You've never witnessed dysfunctional American management? Otherwise, you can't ascribe the quality of management to them being Indian. There can be poor management in the US and offshore.
Maybe where YOU work...but where I work, our scrum master is a lazy, mouth-breathing moron. Our dev manager barely knows our names. Most of the stateside team are south Asian contractors who don't get to work until 5 minutes before the standup. The offshore team toils overnight and usually burns down far fewer hours than a reasonable person would assume they would because they're always "blocked" with nobody to clear the blocks for them since neither our dev manager or our scrum master has any regular communication with them. They leave it to a south Asian contractor working here in the building who speaks the same language to eliminate "communication issues."
It's a total train wreck.
From the looks of it, this project would have been a train wreck either way.
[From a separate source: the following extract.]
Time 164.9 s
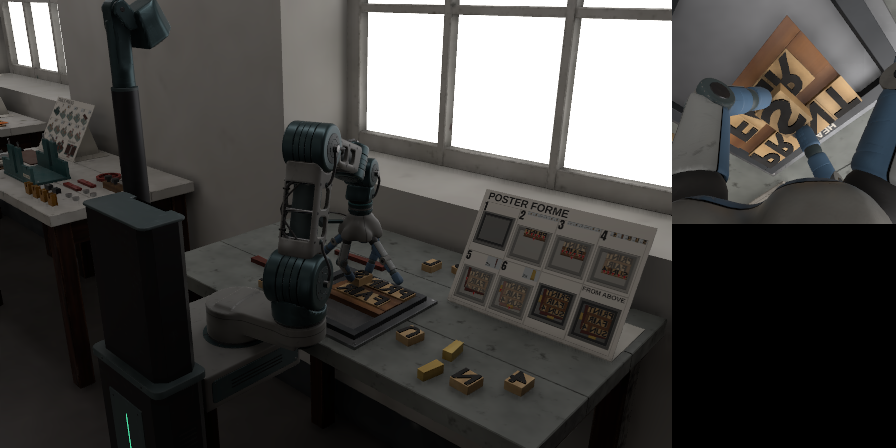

I have worked for 3.5 years in a well managed Agile project. This was the best managed project ever in my 11 years of experience. No rush to.meet deadlines, no last minute stress for other than a handful of occasions.
And the project was run on an onsite- offshore model.
I just read this and it's kind of funny. No, I'm not in software development, but our management has caught this whole Agile bug. Everything is Agile this and scrum that. Sprint? We're running a marathon as a series of random sprints on everything we do. Been that way since they caught this Agile bug a couple years ago. Everyone is exhausted and has reached the pretty much don't care point. Turnover is through the roof in an organization that used to have pride in the longevity and depth of knowledge in the workforce.
It's like living in a Dilbert cartoon every day where the Point Haired Boss has read some trade publication and learned a new word without knowing what it means. The only good thing is there will be a new, shiny, flavor of the month soon and they'll drop Agile and we'll be something else.